I'm not sure if this idea is too trivial, and there are probably good reasons why it doesn't work, but still here it is. :)

What about creating the domains freshly on the new server, individually rsync the public_html contents over, ignoring the temporarily incorrect U/GIDs, and then do a chown -R newuser:newgroup * in the public_html.

If it's not too many domains, you'd have a clean slate with proper new user and group IDs.

The ugid should be the same as gid in 99.9% of cases - the only time it differs is if you want the domain owner's primary group to be different from the group used for mailboxes in the domain.

Editing those files is the recommended solution - there isn't any more user-friendly or API-supported way to make a UID or GID change. But editing the files will work fine..

Thanks for the response Jamie. It's good to understand how this works.

I was concerned that I would break something important, which is why I was changing the UID/GID in the first place.

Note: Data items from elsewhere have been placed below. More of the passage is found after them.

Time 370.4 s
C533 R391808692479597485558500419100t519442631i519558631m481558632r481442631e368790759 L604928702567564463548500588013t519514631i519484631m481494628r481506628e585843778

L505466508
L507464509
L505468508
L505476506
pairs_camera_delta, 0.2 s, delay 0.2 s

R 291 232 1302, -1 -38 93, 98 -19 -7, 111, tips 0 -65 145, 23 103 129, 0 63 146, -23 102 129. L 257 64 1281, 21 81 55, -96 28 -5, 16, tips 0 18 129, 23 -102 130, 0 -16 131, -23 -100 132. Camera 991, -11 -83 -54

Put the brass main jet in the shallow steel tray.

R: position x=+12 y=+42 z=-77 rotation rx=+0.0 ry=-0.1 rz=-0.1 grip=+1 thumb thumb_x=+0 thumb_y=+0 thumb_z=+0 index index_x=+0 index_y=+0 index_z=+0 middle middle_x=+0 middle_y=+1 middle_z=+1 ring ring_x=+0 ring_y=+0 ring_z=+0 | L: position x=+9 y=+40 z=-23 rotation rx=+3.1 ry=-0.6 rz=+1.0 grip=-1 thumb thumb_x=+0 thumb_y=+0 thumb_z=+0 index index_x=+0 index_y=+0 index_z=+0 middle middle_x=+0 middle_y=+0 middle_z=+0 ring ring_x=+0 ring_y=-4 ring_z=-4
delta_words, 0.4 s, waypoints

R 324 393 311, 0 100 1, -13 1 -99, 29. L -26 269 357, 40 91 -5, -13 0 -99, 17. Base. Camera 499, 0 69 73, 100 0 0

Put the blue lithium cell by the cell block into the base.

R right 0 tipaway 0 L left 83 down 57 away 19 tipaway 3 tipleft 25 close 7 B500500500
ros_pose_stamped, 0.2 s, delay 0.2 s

I actually read Locutus response before you replied and tried reverting back to his method without changing the UID/GID, but I'm glad I can change it if this I run into an issue.

Sometimes you see a problem and think, "I know how to fix that" without considering why you're doing it. That's pretty much what I was doing with the UID/GID change. I didn't think about other things it might affect.

Anyway, thanks again for your help. I'm making progress on getting this running.